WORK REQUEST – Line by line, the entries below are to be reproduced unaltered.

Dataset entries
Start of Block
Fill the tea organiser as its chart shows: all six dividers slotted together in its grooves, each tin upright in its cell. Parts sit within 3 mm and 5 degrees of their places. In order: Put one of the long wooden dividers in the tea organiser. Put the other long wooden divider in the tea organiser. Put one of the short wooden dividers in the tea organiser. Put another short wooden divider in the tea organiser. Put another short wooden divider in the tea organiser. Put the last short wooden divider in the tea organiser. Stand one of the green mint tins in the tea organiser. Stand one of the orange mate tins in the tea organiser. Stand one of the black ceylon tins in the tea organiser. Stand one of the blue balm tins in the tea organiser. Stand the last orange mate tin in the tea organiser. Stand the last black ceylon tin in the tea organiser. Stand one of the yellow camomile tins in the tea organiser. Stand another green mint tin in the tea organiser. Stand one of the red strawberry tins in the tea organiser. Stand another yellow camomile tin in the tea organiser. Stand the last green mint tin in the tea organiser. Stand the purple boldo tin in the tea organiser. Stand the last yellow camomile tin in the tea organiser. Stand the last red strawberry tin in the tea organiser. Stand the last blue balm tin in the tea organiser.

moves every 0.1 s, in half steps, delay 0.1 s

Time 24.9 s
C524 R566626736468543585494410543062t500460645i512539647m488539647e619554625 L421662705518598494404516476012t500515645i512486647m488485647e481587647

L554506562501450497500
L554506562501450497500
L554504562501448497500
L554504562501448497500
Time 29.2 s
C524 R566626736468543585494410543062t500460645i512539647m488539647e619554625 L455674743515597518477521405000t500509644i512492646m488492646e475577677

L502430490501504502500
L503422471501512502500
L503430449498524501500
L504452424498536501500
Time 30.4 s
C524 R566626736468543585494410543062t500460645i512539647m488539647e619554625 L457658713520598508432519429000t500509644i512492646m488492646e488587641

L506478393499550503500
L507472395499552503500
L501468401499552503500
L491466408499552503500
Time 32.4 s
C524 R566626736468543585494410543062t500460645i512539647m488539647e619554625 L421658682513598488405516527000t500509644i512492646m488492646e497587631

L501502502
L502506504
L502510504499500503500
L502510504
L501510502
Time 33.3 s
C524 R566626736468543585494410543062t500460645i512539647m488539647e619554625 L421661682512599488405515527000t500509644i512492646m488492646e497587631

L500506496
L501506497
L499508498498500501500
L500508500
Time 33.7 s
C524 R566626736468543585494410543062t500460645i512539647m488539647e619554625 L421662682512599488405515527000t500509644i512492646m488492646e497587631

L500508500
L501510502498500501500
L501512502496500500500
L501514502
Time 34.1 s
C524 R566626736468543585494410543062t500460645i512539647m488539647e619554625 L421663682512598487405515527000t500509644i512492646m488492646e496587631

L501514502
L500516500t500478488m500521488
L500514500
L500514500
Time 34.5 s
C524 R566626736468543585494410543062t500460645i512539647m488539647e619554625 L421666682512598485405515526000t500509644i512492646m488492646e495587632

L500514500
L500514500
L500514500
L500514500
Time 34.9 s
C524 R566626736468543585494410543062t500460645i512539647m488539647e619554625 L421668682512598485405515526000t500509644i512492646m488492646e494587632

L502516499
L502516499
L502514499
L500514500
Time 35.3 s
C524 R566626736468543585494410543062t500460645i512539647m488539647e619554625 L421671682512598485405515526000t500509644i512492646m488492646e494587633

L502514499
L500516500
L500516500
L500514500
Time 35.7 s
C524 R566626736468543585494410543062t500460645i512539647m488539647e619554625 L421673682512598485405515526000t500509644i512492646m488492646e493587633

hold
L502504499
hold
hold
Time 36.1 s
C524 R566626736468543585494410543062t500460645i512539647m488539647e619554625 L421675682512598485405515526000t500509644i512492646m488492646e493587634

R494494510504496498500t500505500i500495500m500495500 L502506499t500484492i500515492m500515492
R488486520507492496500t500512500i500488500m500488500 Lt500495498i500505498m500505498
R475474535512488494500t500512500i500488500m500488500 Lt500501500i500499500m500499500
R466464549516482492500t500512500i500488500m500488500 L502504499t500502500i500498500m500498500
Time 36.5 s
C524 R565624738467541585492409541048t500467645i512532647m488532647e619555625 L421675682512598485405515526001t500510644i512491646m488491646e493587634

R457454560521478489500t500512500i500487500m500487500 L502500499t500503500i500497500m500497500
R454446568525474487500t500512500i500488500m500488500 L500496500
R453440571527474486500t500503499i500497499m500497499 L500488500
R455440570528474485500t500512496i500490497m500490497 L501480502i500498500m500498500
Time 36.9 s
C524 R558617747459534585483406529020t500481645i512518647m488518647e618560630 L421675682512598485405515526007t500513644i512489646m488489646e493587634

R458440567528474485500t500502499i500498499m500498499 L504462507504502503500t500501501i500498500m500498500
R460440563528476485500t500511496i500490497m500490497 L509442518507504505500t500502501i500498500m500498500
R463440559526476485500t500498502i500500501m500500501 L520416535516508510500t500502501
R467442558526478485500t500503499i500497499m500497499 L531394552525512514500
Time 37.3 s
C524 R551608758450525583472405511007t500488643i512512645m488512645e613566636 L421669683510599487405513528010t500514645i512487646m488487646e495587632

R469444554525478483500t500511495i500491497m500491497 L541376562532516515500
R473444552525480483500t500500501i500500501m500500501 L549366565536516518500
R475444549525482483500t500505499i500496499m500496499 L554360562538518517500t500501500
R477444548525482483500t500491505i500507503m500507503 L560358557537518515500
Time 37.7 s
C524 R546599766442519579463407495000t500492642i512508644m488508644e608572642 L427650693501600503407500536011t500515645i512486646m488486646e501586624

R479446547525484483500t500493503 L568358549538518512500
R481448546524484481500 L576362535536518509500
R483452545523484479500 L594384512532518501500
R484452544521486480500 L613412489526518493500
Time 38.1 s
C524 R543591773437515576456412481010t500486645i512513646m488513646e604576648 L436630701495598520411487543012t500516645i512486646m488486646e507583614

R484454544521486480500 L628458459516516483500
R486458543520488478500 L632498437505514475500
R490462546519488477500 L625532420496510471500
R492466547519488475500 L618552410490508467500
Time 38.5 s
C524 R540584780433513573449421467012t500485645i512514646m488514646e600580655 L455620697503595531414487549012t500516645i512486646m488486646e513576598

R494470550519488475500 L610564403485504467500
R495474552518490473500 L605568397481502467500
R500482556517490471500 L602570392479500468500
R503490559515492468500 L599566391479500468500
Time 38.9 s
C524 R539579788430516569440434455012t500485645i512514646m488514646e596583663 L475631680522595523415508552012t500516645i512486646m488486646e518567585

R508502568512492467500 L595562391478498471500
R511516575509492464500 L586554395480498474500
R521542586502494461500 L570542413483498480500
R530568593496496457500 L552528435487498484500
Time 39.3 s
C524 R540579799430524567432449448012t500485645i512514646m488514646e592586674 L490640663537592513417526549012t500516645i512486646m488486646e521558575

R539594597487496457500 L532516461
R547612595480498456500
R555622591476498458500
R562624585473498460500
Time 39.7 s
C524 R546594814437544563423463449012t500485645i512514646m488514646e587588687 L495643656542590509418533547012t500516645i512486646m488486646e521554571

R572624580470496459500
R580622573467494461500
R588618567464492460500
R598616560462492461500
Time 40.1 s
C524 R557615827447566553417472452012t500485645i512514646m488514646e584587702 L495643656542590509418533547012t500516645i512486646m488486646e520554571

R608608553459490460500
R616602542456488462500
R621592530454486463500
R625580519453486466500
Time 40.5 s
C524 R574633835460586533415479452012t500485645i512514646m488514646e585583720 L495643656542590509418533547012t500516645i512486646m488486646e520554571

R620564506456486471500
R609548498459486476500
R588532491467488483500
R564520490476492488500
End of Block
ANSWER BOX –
Fill the tea organiser as its chart shows: all six dividers slotted together in its grooves, each tin upright in its cell. Parts sit within 3 mm and 5 degrees of their places. In order: Put one of the long wooden dividers in the tea organiser. Put the other long wooden divider in the tea organiser. Put one of the short wooden dividers in the tea organiser. Put another short wooden divider in the tea organiser. Put another short wooden divider in the tea organiser. Put the last short wooden divider in the tea organiser. Stand one of the green mint tins in the tea organiser. Stand one of the orange mate tins in the tea organiser. Stand one of the black ceylon tins in the tea organiser. Stand one of the blue balm tins in the tea organiser. Stand the last orange mate tin in the tea organiser. Stand the last black ceylon tin in the tea organiser. Stand one of the yellow camomile tins in the tea organiser. Stand another green mint tin in the tea organiser. Stand one of the red strawberry tins in the tea organiser. Stand another yellow camomile tin in the tea organiser. Stand the last green mint tin in the tea organiser. Stand the purple boldo tin in the tea organiser. Stand the last yellow camomile tin in the tea organiser. Stand the last red strawberry tin in the tea organiser. Stand the last blue balm tin in the tea organiser.

moves every 0.1 s, in half steps, delay 0.1 s

Time 24.9 s
C524 R566626736468543585494410543062t500460645i512539647m488539647e619554625 L421662705518598494404516476012t500515645i512486647m488485647e481587647

L554506562501450497500
L554506562501450497500
L554504562501448497500
L554504562501448497500
Time 29.2 s
C524 R566626736468543585494410543062t500460645i512539647m488539647e619554625 L455674743515597518477521405000t500509644i512492646m488492646e475577677

L502430490501504502500
L503422471501512502500
L503430449498524501500
L504452424498536501500
Time 30.4 s
C524 R566626736468543585494410543062t500460645i512539647m488539647e619554625 L457658713520598508432519429000t500509644i512492646m488492646e488587641

L506478393499550503500
L507472395499552503500
L501468401499552503500
L491466408499552503500
Time 32.4 s
C524 R566626736468543585494410543062t500460645i512539647m488539647e619554625 L421658682513598488405516527000t500509644i512492646m488492646e497587631

L501502502
L502506504
L502510504499500503500
L502510504
L501510502
Time 33.3 s
C524 R566626736468543585494410543062t500460645i512539647m488539647e619554625 L421661682512599488405515527000t500509644i512492646m488492646e497587631

L500506496
L501506497
L499508498498500501500
L500508500
Time 33.7 s
C524 R566626736468543585494410543062t500460645i512539647m488539647e619554625 L421662682512599488405515527000t500509644i512492646m488492646e497587631

L500508500
L501510502498500501500
L501512502496500500500
L501514502
Time 34.1 s
C524 R566626736468543585494410543062t500460645i512539647m488539647e619554625 L421663682512598487405515527000t500509644i512492646m488492646e496587631

L501514502
L500516500t500478488m500521488
L500514500
L500514500
Time 34.5 s
C524 R566626736468543585494410543062t500460645i512539647m488539647e619554625 L421666682512598485405515526000t500509644i512492646m488492646e495587632

L500514500
L500514500
L500514500
L500514500
Time 34.9 s
C524 R566626736468543585494410543062t500460645i512539647m488539647e619554625 L421668682512598485405515526000t500509644i512492646m488492646e494587632

L502516499
L502516499
L502514499
L500514500
Time 35.3 s
C524 R566626736468543585494410543062t500460645i512539647m488539647e619554625 L421671682512598485405515526000t500509644i512492646m488492646e494587633

L502514499
L500516500
L500516500
L500514500
Time 35.7 s
C524 R566626736468543585494410543062t500460645i512539647m488539647e619554625 L421673682512598485405515526000t500509644i512492646m488492646e493587633

hold
L502504499
hold
hold
Time 36.1 s
C524 R566626736468543585494410543062t500460645i512539647m488539647e619554625 L421675682512598485405515526000t500509644i512492646m488492646e493587634

R494494510504496498500t500505500i500495500m500495500 L502506499t500484492i500515492m500515492
R488486520507492496500t500512500i500488500m500488500 Lt500495498i500505498m500505498
R475474535512488494500t500512500i500488500m500488500 Lt500501500i500499500m500499500
R466464549516482492500t500512500i500488500m500488500 L502504499t500502500i500498500m500498500
Time 36.5 s
C524 R565624738467541585492409541048t500467645i512532647m488532647e619555625 L421675682512598485405515526001t500510644i512491646m488491646e493587634

R457454560521478489500t500512500i500487500m500487500 L502500499t500503500i500497500m500497500
R454446568525474487500t500512500i500488500m500488500 L500496500
R453440571527474486500t500503499i500497499m500497499 L500488500
R455440570528474485500t500512496i500490497m500490497 L501480502i500498500m500498500
Time 36.9 s
C524 R558617747459534585483406529020t500481645i512518647m488518647e618560630 L421675682512598485405515526007t500513644i512489646m488489646e493587634

R458440567528474485500t500502499i500498499m500498499 L504462507504502503500t500501501i500498500m500498500
R460440563528476485500t500511496i500490497m500490497 L509442518507504505500t500502501i500498500m500498500
R463440559526476485500t500498502i500500501m500500501 L520416535516508510500t500502501
R467442558526478485500t500503499i500497499m500497499 L531394552525512514500
Time 37.3 s
C524 R551608758450525583472405511007t500488643i512512645m488512645e613566636 L421669683510599487405513528010t500514645i512487646m488487646e495587632

R469444554525478483500t500511495i500491497m500491497 L541376562532516515500
R473444552525480483500t500500501i500500501m500500501 L549366565536516518500
R475444549525482483500t500505499i500496499m500496499 L554360562538518517500t500501500
R477444548525482483500t500491505i500507503m500507503 L560358557537518515500
Time 37.7 s
C524 R546599766442519579463407495000t500492642i512508644m488508644e608572642 L427650693501600503407500536011t500515645i512486646m488486646e501586624

R479446547525484483500t500493503 L568358549538518512500
R481448546524484481500 L576362535536518509500
R483452545523484479500 L594384512532518501500
R484452544521486480500 L613412489526518493500
Time 38.1 s
C524 R543591773437515576456412481010t500486645i512513646m488513646e604576648 L436630701495598520411487543012t500516645i512486646m488486646e507583614

R484454544521486480500 L628458459516516483500
R486458543520488478500 L632498437505514475500
R490462546519488477500 L625532420496510471500
R492466547519488475500 L618552410490508467500
Time 38.5 s
C524 R540584780433513573449421467012t500485645i512514646m488514646e600580655 L455620697503595531414487549012t500516645i512486646m488486646e513576598

R494470550519488475500 L610564403485504467500
R495474552518490473500 L605568397481502467500
R500482556517490471500 L602570392479500468500
R503490559515492468500 L599566391479500468500
Time 38.9 s
C524 R539579788430516569440434455012t500485645i512514646m488514646e596583663 L475631680522595523415508552012t500516645i512486646m488486646e518567585

R508502568512492467500 L595562391478498471500
R511516575509492464500 L586554395480498474500
R521542586502494461500 L570542413483498480500
R530568593496496457500 L552528435487498484500
Time 39.3 s
C524 R540579799430524567432449448012t500485645i512514646m488514646e592586674 L490640663537592513417526549012t500516645i512486646m488486646e521558575

R539594597487496457500 L532516461
R547612595480498456500
R555622591476498458500
R562624585473498460500
Time 39.7 s
C524 R546594814437544563423463449012t500485645i512514646m488514646e587588687 L495643656542590509418533547012t500516645i512486646m488486646e521554571

R572624580470496459500
R580622573467494461500
R588618567464492460500
R598616560462492461500
Time 40.1 s
C524 R557615827447566553417472452012t500485645i512514646m488514646e584587702 L495643656542590509418533547012t500516645i512486646m488486646e520554571

R608608553459490460500
R616602542456488462500
R621592530454486463500
R625580519453486466500
Time 40.5 s
C524 R574633835460586533415479452012t500485645i512514646m488514646e585583720 L495643656542590509418533547012t500516645i512486646m488486646e520554571

R620564506456486471500
R609548498459486476500
R588532491467488483500
R564520490476492488500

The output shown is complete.